J.-P. J. – Ce recueil est préfacé par Caryl Ferey, auteur remarqué de « Utu » et de « Zulu ». Qui lisez-vous dans la génération actuelle ?
J.-B. P. – J’aime beaucoup Marin Ledun, qui s’est fait connaître avec « Les visages écrasés », un livre sur la violence à France Télécom, qu’il a vécu de l’intérieur pour y avoir travaillé, Nicolas Mathieu, également, qui a écrit « Aux animaux la guerre » sur les conséquences d’une fermeture d’usine dans les Vosges, ou encore Chantal Pelletier pour « Tirez sur le caviste ». Parmi ceux que j’ai lancés, il y a Tonino Benacquista, et plus récemment, Pascal Dessaint. J’ai particulièrement apprécié son dernier livre, « Le chemin s’arrêtera là », où il revient à des personnages cassés, limés par la société. C’est très, très bien écrit. Propos recueillis par Jean-Philippe Joseph
Ancien professeur de dessin, Jean-Bernard Pouy a publié son premier roman en 1983. Depuis, il en a écrit plus d’une centaine, ainsi que des nouvelles (350), des pièces de théâtre ou encore des essais. Il est également le créateur du « Poulpe », collection démarrée en 1995 avec « La petite écuyère a cafté ». Défenseur du roman populaire, J.-B. Pouy aime à s’imposer des contraintes d’écriture et narratives, souvent imperceptibles du lecteur.

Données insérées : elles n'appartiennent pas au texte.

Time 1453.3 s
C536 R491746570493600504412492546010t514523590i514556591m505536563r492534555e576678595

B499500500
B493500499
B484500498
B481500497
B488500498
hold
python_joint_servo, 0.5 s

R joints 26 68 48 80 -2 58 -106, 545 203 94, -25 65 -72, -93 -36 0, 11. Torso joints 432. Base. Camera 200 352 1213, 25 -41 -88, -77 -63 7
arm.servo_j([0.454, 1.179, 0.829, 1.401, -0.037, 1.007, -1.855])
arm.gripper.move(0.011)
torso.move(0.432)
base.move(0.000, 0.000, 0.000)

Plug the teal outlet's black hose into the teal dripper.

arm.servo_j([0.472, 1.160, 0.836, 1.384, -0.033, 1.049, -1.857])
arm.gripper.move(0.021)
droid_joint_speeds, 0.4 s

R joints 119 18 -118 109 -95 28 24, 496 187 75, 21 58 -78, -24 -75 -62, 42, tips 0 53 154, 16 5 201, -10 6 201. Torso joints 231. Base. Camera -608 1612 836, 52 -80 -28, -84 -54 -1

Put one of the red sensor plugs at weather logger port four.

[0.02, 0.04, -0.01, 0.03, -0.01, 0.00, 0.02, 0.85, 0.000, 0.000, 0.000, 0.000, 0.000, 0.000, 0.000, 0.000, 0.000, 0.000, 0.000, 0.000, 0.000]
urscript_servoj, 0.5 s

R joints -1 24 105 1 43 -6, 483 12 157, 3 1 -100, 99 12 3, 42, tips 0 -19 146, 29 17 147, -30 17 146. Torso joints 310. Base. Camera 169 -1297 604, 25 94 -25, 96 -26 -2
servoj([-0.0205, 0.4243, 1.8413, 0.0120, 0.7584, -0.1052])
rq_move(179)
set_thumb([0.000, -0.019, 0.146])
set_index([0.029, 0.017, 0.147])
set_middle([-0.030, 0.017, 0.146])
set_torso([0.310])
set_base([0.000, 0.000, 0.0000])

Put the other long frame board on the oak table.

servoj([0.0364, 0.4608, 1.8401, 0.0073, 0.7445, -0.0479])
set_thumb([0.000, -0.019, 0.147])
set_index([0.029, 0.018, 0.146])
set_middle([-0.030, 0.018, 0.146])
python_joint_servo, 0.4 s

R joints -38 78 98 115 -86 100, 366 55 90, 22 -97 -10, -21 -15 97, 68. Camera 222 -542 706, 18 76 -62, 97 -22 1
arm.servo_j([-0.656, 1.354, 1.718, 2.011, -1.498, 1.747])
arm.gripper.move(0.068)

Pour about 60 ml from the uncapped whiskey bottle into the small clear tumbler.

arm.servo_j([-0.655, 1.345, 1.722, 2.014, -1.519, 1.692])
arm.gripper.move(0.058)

Les 70 ans de la Série Noire
Fondée en 1945 par Marcel Duhamel, la collection s’impose d’emblée comme référence pour les amateurs de polar. Les premiers auteurs publiés ? Les américains Chase, Chandler, Hammett, Himes, McBain, Thompson et tant d’autres… Jusqu’à cette année 1971 où Jean-Patrick Manchette publie « L’affaire N’Gustro » qui signe la naissance du roman noir à la française : quand la description de la réalité sociale l’emporte sur la résolution de l’énigme ! Au point de faire école (Daeninckx, Jonquet, Pennac, Vilar…) et d’assister aujourd’hui à l’éclosion d’une nouvelle génération avec des auteurs tels Chainas, Férey, Leroy, Pécherot. Une véritable intrigue, une qualité d’écriture et un style qui n’ont rien à envier à la littérature « blanche », d’authentiques romanciers qu’une factice classification en genre littéraire prétend reléguer trop souvent en seconde zone. Le roman noir est littérature à part entière. Pour preuve, deux nouvelles parutions à mettre en exergue en cette année anniversaire : « Or noir » de Dominique Manotti et « Pukhtu Primo » de Doa… L’une nous guide dans les méandres d’une nouvelle mafia marseillaise branchée sur les marché pétroliers, l’autre nous offre une plongée ahurissante dans cet Afghanistan en guerre où forces régulières côtoient milices et mafias de tout poil. Un roman de facture classique pour Manotti, un volumineux bouquin pour Doa dont la précision chirurgicale dans l’accumulation des références et descriptions, qui n’a d’égale que la justesse meurtrière des drones, ne doit pas décourager le lecteur… Deux ouvrages à lire d’urgence, deux grands romanciers couronnés en 2011 du Grand Prix de littérature policière pour « L’honorable société » écrit en commun. Y.L.